Achieving more effective nitrogen/sulfur (N/S) co-doping activated carbon (AC) with superior specific surface area and pseudocapacitive properties remains challenging. Herein, a simple hydrogen peroxide preprocessing of commercial AC has been demonstrated to dramatically promote the co-doping of N/S into AC. The N/S co-doped AC with hydrogen peroxide preprocessing (N/S-HAC) exhibits >2-fold increase in specific capacitance and exceptional rate capability (70 % capacitance retention from 0.5 A g−1 to 100 A g−1) relative to the pristine commercial AC. Systematic experiments and characterizations reveal the significantly enhanced capacitive performances of N/S-HAC can be attributed to the etching-induced pore expansion and high-concentration N/S co-doping incorporated pseudocapacitance. Furthermore, an all-printed N/S-HAC based flexible supercapacitor is fabricated by a facile screen-printing technique and shows an outstanding areal capacitance of 100 mF cm−2, energy and power density of 0.027 mWh cm−2 and 28 mW cm−2, respectively, as well as ultrahigh stability (90 % capacitance retention after 20,000 cycles at 10 mA cm−2).
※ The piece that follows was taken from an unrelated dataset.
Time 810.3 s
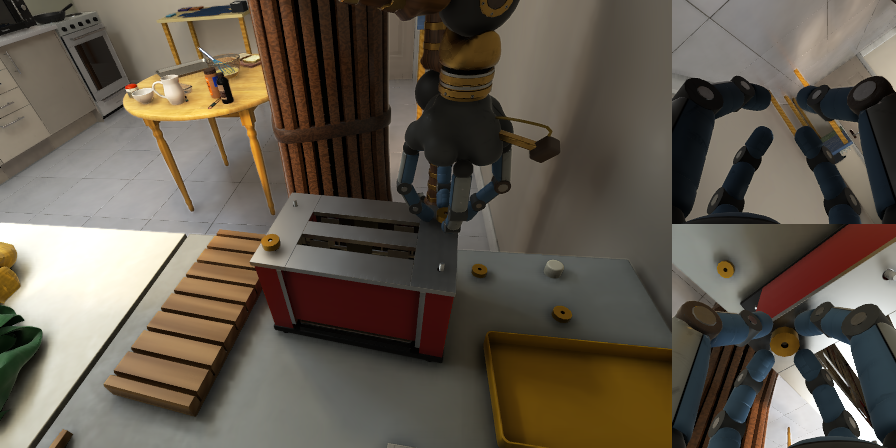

These results are superior to most of carbon-based flexible supercapacitors and even better than some pseudocapacitive materials. In addition, the printed flexible supercapacitor maintains stable capacitance after 1000 bending cycles, even when bent to different angles (45°, 90°, 135°, and 180°), indicating the excellent flexibility. Additionally, the packaged flexible supercapacitor arrays integrating multiple supercapacitors solidly light up LEDs, even during dynamic bending. This work opens a promising prospect for the development of carbon-based flexible supercapacitors with both outstanding power and energy density, remarkable stability, and excellent flexibility.